Bug Watch Updater 1976285 at bugs.launchpad.net
Mon May 30 15:57:08 UTC 2022


** Changed in: openvswitch
       Status: Unknown => New

-- 
You received this bug notification because you are a member of Ubuntu
OpenStack, which is subscribed to ovn in Ubuntu.
https://bugs.launchpad.net/bugs/1976285

Title:
  SNAT/DNAT - Traffic sent to LRP port recirculate until TTL=0 (drop
  recirc action)

Status in openvswitch:
  New
Status in ovn package in Ubuntu:
  New

Bug description:
  Hey there,

  I'm looking through the docs quite extensively for references on how
  SNAT and DNAT flow work to try to understand the problem related to
  the issues reported in the links below:

  https://bugs.launchpad.net/ubuntu/+source/ovn/+bug/1967718
  https://mail.openvswitch.org/pipermail/ovs-dev/2021-August/386720.html

  I can see these same log messages "kernel: openvswitch: ovs-system:
  deferred action limit reached, drop recirc action" on gateway nodes in
  my OpenStack installation.

  The main problem is related to TCP/UDP traffic sent to the address of
  an LRP port that is not part of any SNAT/DNAT conversation, it will
  keep recirculating in the OVS data plane until TTL is 0.

  The message is shown in the kernel log due to the size of the FIFO
  "DEFERRED_ACTION_FIFO_SIZE", but this is a consequence of the packets
  not matching the flow tables of the datapath.
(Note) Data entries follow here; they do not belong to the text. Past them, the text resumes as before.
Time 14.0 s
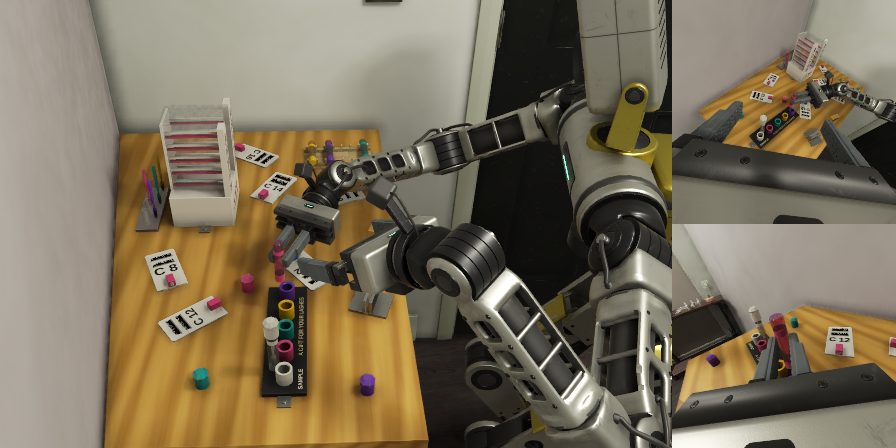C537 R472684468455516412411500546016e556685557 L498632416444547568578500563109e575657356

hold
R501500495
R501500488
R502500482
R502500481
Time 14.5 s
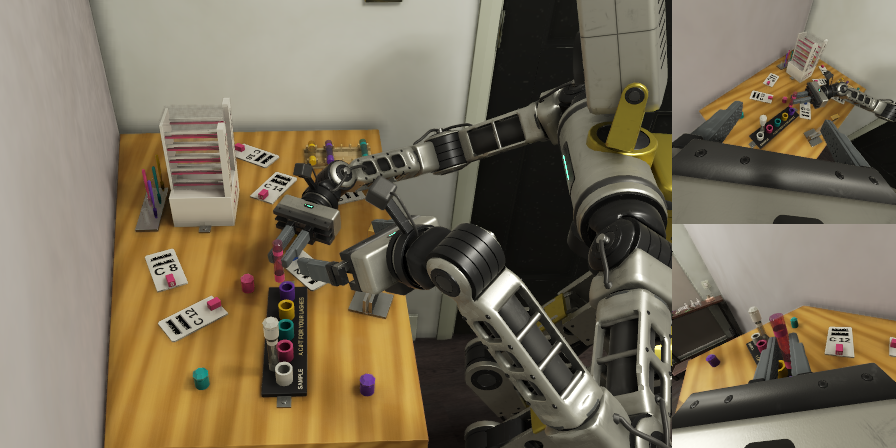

See kernel -
  net/openvswitch/actions.c

  I can reproduce on a local ovn/ovs installation building the ovn
  main/master branch and ovs submodule(github projetcs). This problem
  also occurs in all the latest released tags from OVN and OVS for
  Ubuntu 20.04 LTS.

  Basically, it only happens when there is a SNAT rule to translate an
  entire network (masquerade) and the return traffic does not have an
  open port. If a DNAT is used for a specific host (even if the ports
  have not been mapped, but if there is a 'host' to redirect the DNAT),
  the traffic is forwarded and is not sent via netlink through the
  slowpath until it is dropped.

  The patch proposed by Krzysztof Klimonda aims to modify the flow table
  via OVN communication - inserting a drp rule for traffic related to
  this issue. This patch was not accepted in the project, but it made me
  intrigued as to how to solve this problem (I can't just increase the
  kernel DEFERRED_ACTION_FIFO_SIZE). The proposed patch is very old and
  does not apply to the current code structure. I tried to adapt ovn-
  northd.c to the new northd/northd.c format and applied it to upstream,
  but the problem still occurs.
  ovn_upstream.txt[https://github.com/openvswitch/ovs-
  issues/files/8798982/ovn_upstream.txt]

  I believe the patch does not solve the problem because I keep seeing
  messages in the log.

  Do you have any ideas on how to solve this problem?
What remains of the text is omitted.